Friday, March 29, 2013

A good Good Friday

Today's been a good Friday (ie nothing's gone wrong and it hasn't rained) which is appropriate as today is Good Friday.  It's a no-racing day and it's generally a no-news day too.  The one bit of news is that Musselburgh, which will stage a very well-endowed raceday tomorrow, has asked to be allowed to race on Good Friday as well as Easter Saturday (and on Easter Day too, I believe) and make a real Festival of it.

It goes without saying that this will be opposed by all too many people - but, really, bearing in mind that we race on Easter Sunday, is it any more disrespectful to Jesus to race on the day of his crucifixion than it is to race on the day of his resurrection?  If anything, I'd have said that it was less disrespectful.  And it is certainly less inconvenient to race on a Friday (Good or otherwise) than it is to race on a Sunday, simply because, while training horses is a 365-day a year operation, one tries to give as many people the day off on a Sunday as possible, while Bank Holidays generally aren't days off in the way that Sundays are.

We've got a runner on Sunday - Frankie at Plumpton - and we're looking forward to the outing, but it would make things a lot easier from the point of view of running the stable if he were running on Good Friday instead of Easter Sunday - and, as I say, from a theological point of view it would surely be more satisfactory too.  I think that there are several misconceptions regarding 'blank days' in the racing calendar, the principal one being that no racing taking place equates to no training taking place, which, of course, is very far from the case.

We probably have runners on approximately 70 days a year, but there's work going on in the stable every day.  And that would be the case whether those 70 race days were the only 70 days in the year on which there was racing, or whether there was racing on 365 days, 363 days, 362 days, 361 days, 356 days or whatever.  And we wouldn't have any more runners depending on whether there were slightly more or slightly fewer racedays: if a horse is going to have, say eight races in a year, he or she will do so whether there is racing on all 365 days or merely on most of them.

Most stables treat a Bank Holiday the same as any other weekday.  We do as regards the morning, but I'll treat the afternoon like a Sunday if we don't have a runner (ie I won't get anyone to come in to help me doing evening stables).
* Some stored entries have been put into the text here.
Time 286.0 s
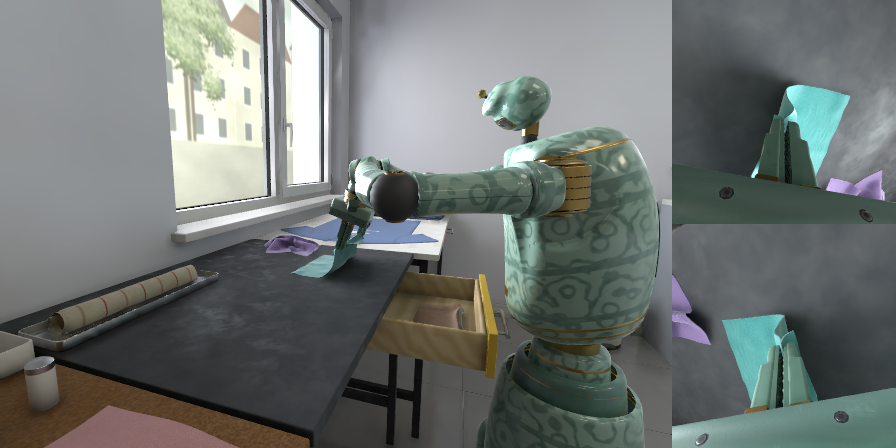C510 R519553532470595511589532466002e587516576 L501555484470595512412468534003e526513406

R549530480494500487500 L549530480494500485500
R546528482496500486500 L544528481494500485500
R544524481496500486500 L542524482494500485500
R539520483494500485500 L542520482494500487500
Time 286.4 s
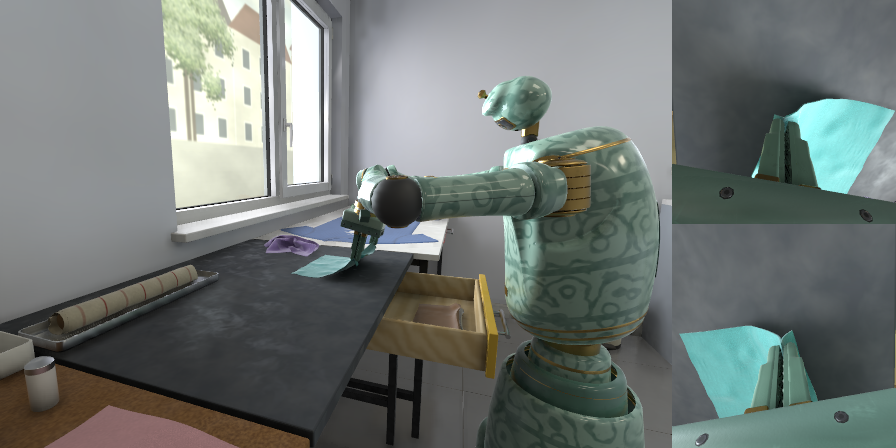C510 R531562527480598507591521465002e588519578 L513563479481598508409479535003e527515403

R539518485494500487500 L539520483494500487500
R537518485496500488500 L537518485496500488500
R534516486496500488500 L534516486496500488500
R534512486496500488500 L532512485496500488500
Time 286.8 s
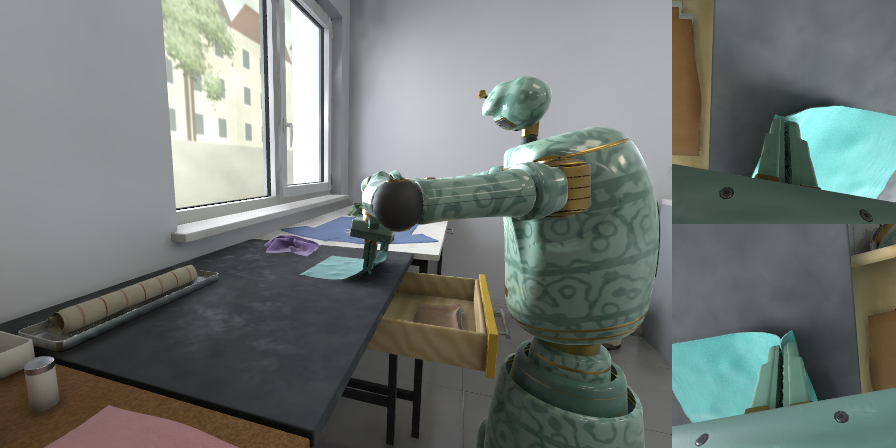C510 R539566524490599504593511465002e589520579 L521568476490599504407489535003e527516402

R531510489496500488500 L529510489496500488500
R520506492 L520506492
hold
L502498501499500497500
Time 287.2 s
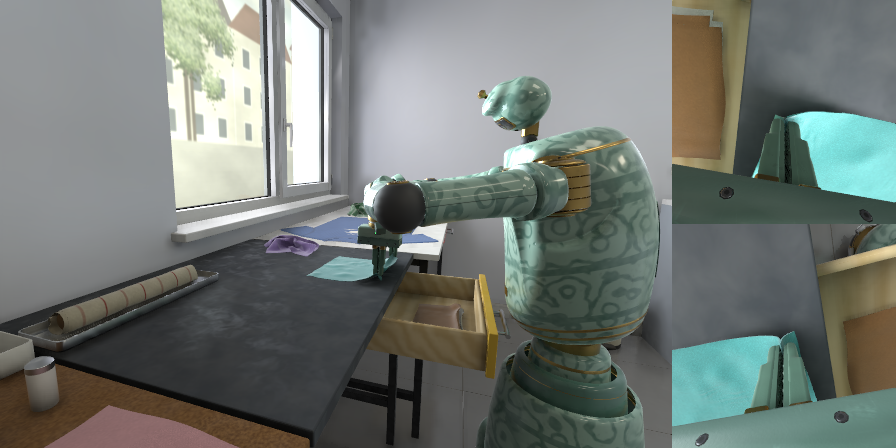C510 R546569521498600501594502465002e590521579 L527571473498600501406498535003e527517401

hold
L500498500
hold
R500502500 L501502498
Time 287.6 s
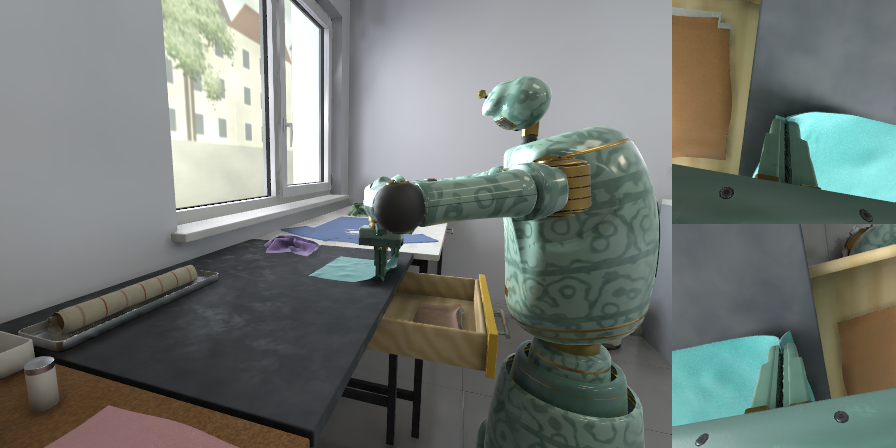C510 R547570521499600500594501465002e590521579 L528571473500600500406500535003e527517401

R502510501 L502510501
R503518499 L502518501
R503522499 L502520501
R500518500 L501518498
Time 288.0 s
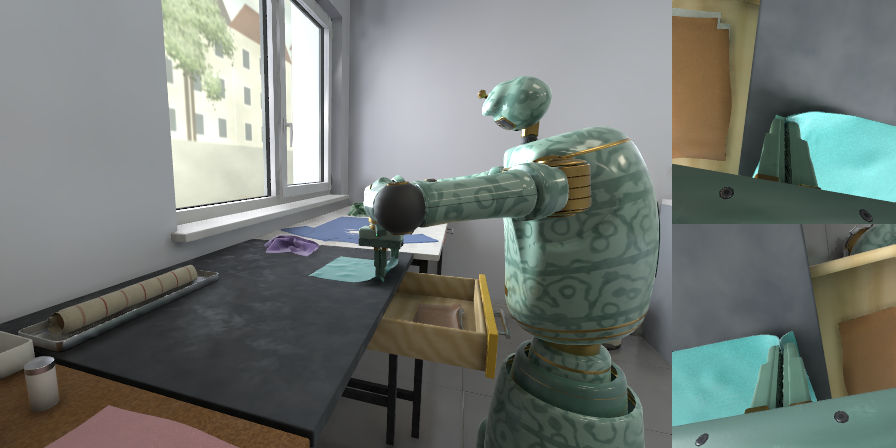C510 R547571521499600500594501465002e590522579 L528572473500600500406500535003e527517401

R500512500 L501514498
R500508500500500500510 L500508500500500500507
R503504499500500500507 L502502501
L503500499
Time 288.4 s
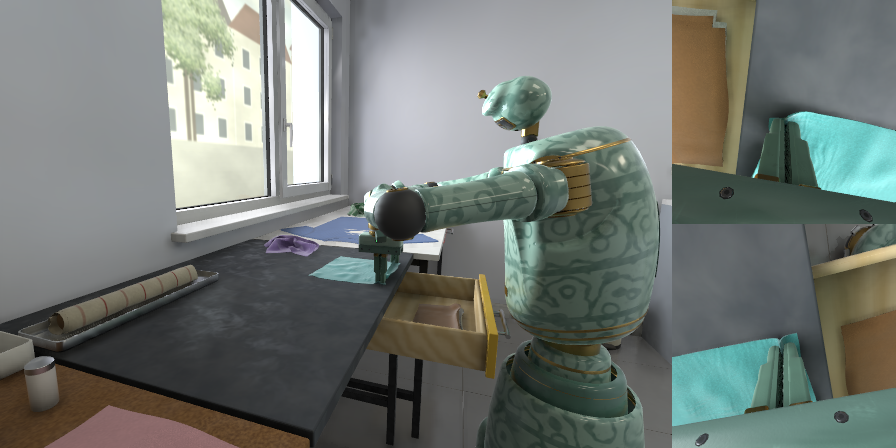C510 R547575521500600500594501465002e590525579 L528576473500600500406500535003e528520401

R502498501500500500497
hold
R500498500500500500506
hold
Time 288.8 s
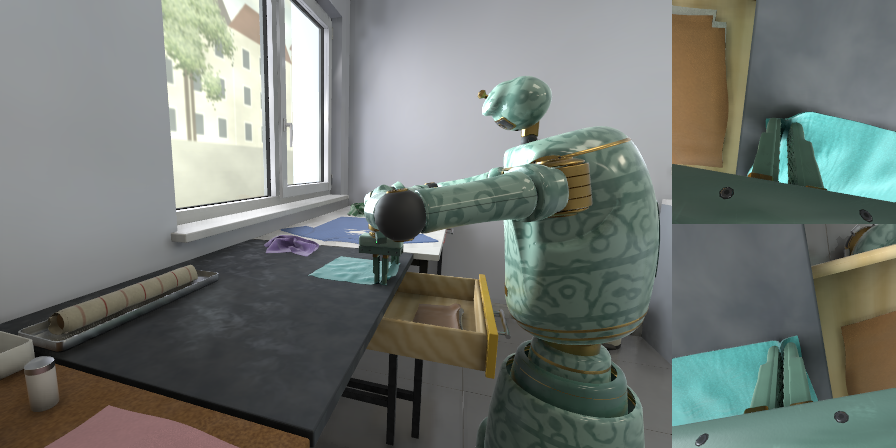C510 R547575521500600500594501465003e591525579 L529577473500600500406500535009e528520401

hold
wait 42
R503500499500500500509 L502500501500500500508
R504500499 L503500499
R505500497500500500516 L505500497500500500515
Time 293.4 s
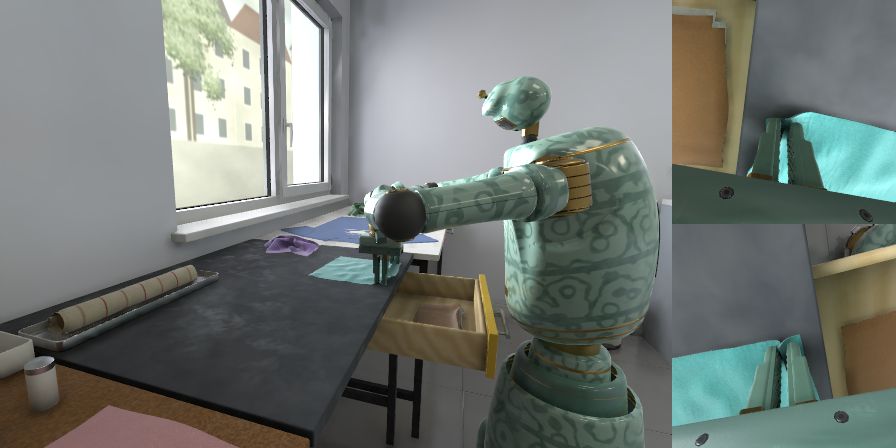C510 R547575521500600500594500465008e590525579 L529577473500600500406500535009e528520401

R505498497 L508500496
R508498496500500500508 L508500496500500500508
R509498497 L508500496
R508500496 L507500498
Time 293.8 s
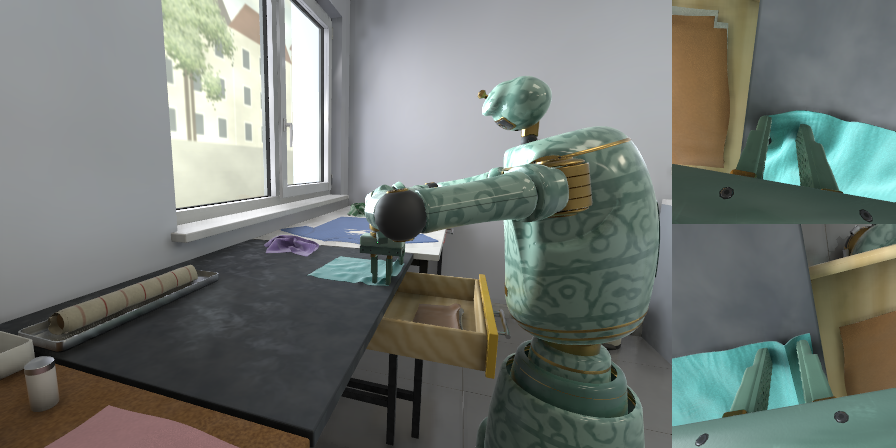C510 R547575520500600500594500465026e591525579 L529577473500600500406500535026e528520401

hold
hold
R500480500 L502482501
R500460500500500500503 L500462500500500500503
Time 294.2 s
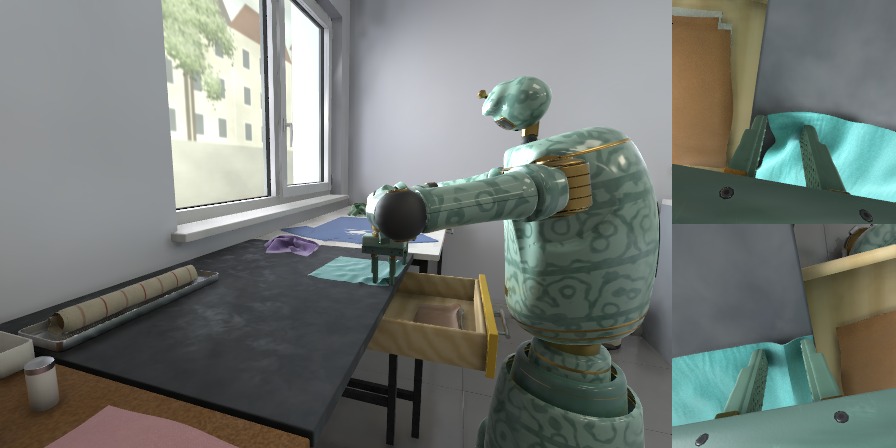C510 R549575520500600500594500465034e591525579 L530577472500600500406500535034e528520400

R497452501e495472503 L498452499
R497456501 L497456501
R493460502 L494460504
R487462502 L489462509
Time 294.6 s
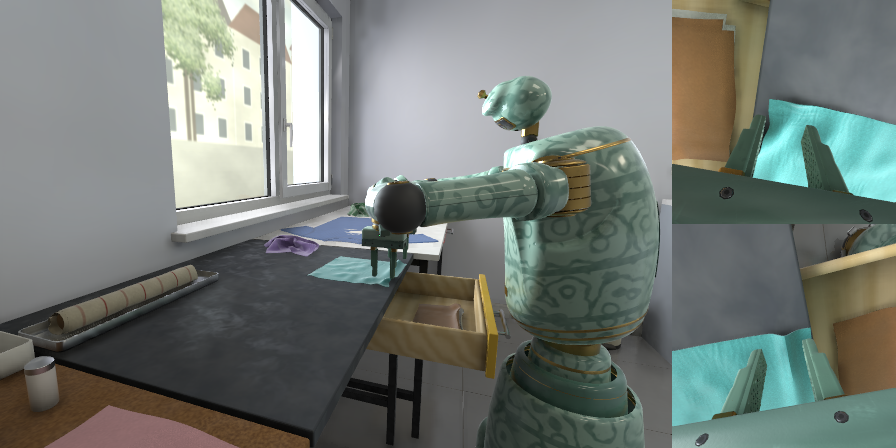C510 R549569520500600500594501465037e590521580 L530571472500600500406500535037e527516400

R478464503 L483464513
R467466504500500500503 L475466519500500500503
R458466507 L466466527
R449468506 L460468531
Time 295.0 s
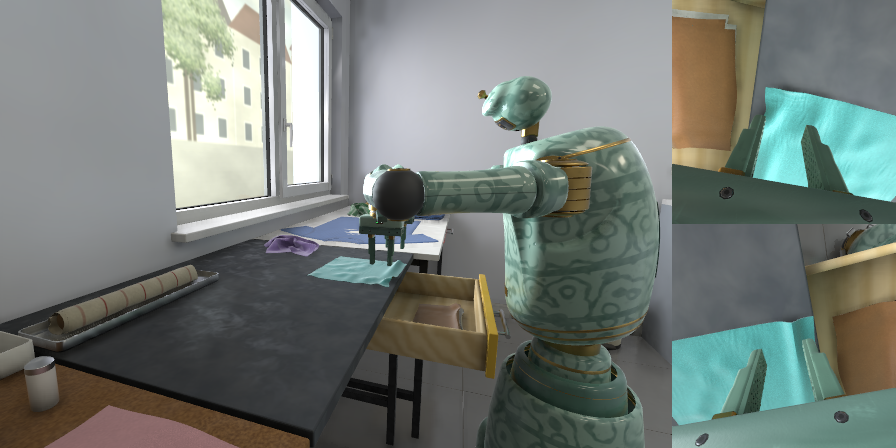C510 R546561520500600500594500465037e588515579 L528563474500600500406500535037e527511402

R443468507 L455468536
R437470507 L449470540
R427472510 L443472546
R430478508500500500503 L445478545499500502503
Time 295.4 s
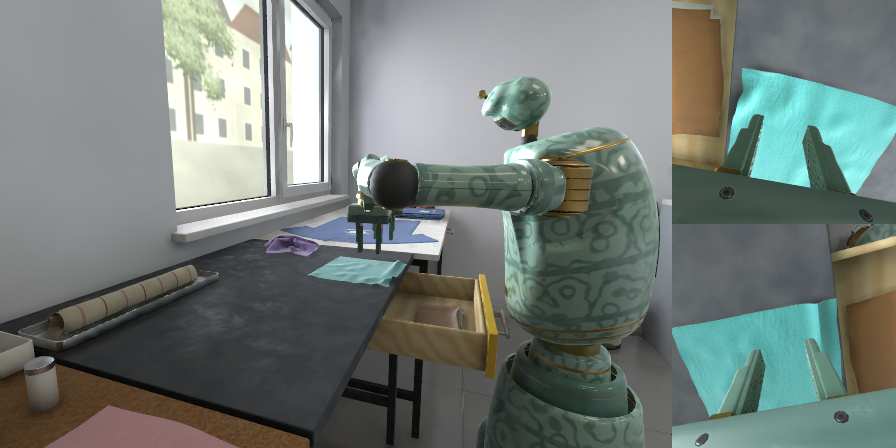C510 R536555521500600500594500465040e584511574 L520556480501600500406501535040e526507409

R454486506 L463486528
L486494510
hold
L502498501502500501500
So having a runner wouldn't mean anyone working who would otherwise be having the day off, which is obviously the case if we have a runner on a Sunday.

So if (ie when) you read what a terrible imposition it would be on the running of stables to have racing on Good Friday, take it with a pinch of salt.  (And, of course, what is also overlooked is that the stables which have runners every day are the ones with a big staff, and it isn't the same ones going racing all the time: if a lad looks after three or four horses, he might do roughly a dozen runners in a year, so it isn't a case of lads having a rare day when they don't have to go to the races, as one might think from reading press depictions of the situation).

It's funny, really, isn't it - and a sad testament on the fact that we now live in a totally secular society - that it is almost certain that the theological side of the situation won't be mentioned by anyone discussing the subject?  And, of course, it is solely for theological reasons that Good Friday is designated as a holiday.  But that's modern life - and I'm speaking from the point of view of someone who has made no observation of Lent, other than to stuff my face almost every day with some of the Hot Cross Buns which bizarrely started to appear in the supermarkets 40 or more days ago.

So that's good Friday.  Sadly, though, the Good Friday which these photographs depict wasn't really the Good Friday which we 'e
njoyed'.  As you can see, it was a glorious start to the day and first and second lots were stunning, but our the obligatory grey clouds had rolled in by 10 o'clock, in tandem with the bitter easterly wind picking up again.  A few snow flakes fell at midday, but they didn't come to anything - but at the same time I doubt that the few remaining streaks of snow around the Heath will have done much melting through the day.